そこで、私が参加したMetals Focusのプラチナとパラジウムの需給レポートのローンチでの内容とLPPMセミナーとTOCOMのブレックファーストミーティングで話し合われた要旨を下記にリストアップします。
- プラチナの価格は現在の水準からは金の上昇と共に回復すると予想しているものの、欧州におけるディーゼル車の人気の低迷は、プラチナの需要を減少させることからも、価格の上げ幅は抑えられるだろう。その他のネガティブな要因は南アフリカ通貨ランドの動きや中国の宝飾品需要が現政権が贅沢品に関して制限をかけていることから下げていることなど。

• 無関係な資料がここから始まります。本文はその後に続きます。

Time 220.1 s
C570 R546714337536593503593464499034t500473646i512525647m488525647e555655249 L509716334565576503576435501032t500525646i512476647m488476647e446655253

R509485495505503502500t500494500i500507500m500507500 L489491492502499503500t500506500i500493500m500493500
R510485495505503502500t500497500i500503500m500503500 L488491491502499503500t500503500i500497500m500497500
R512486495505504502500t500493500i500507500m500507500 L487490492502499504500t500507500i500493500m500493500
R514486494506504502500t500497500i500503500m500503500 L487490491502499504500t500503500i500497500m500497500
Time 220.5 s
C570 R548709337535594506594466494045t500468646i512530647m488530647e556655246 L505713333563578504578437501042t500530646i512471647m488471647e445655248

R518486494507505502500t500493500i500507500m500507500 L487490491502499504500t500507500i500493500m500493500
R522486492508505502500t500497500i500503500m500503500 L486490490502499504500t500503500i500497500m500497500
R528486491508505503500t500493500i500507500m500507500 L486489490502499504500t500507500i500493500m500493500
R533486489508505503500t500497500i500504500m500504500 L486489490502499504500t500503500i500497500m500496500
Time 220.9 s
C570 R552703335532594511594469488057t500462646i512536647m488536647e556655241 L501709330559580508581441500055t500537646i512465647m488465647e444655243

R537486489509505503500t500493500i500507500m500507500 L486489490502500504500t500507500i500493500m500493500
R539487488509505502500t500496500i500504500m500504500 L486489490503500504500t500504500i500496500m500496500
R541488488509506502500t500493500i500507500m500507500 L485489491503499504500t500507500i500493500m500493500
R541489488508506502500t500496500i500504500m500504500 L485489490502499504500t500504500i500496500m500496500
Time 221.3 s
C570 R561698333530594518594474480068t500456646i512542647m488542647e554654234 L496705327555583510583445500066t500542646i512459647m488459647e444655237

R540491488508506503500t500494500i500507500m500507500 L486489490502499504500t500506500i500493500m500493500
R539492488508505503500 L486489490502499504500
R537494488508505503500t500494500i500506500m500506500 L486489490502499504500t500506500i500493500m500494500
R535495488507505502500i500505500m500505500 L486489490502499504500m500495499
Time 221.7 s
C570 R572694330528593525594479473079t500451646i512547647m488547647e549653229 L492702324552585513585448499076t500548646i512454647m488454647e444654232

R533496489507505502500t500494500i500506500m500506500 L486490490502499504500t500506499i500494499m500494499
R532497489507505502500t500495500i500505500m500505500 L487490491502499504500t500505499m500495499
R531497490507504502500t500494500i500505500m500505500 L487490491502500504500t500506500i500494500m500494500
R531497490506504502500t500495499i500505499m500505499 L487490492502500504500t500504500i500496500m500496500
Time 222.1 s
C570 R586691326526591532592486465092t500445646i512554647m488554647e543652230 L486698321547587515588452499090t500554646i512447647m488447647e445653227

- それに対しパラジウムは、供給不足と予想されていることから、価格は1000ドルを超えて堅調に推移するだろう。
- 電気自動車がガソリン車やディーゼル車市場に影響を与えることは2025年以前にはないだろう。それは、インフラやバッテリーの原材料のコバルトやリチウムやニッケルの安定供給が難しいことから。
- プラチナ価格の低迷は、先に加えて金ETFへの資金流入が続いていることから、投資資金がここに吸い取られていることも要因という分析。
- 金のポジティブ要因とネガティブ要因として、ポジティブはシリアやイランや北朝鮮などの地政学リスクやインフレ上昇懸念、ネガティブは米長期金利上昇や堅調な株価等。
- 金の1300ドルは一時的なもの。しかし、この一年ほどのプラチナ価格はUSD850ドルから1050ドルのレンジであろう。(スタンダードバンク東京支店長池水雄一氏)
- TOCOMのプラチナコントラクトは昨年のローンチから堅調に伸び、全体の11%と成長している。ちなみに、金は全体の53%と最大銘柄で、プラチナは24%(11%が新たなプラチナコントラクト)、Plattsドバイ原油(14%)、ゴム(6%)。
- プラチナ業界全般のプラチナ価格へのセンチメントは弱気なものが多く、90%以上の参加者が2018/2019年はパラジウム価格がプラチナ価格を上回って推移すると予想。
- プラチナ価格の2018/2019年のレンジは850ドルから1100ドルと予想。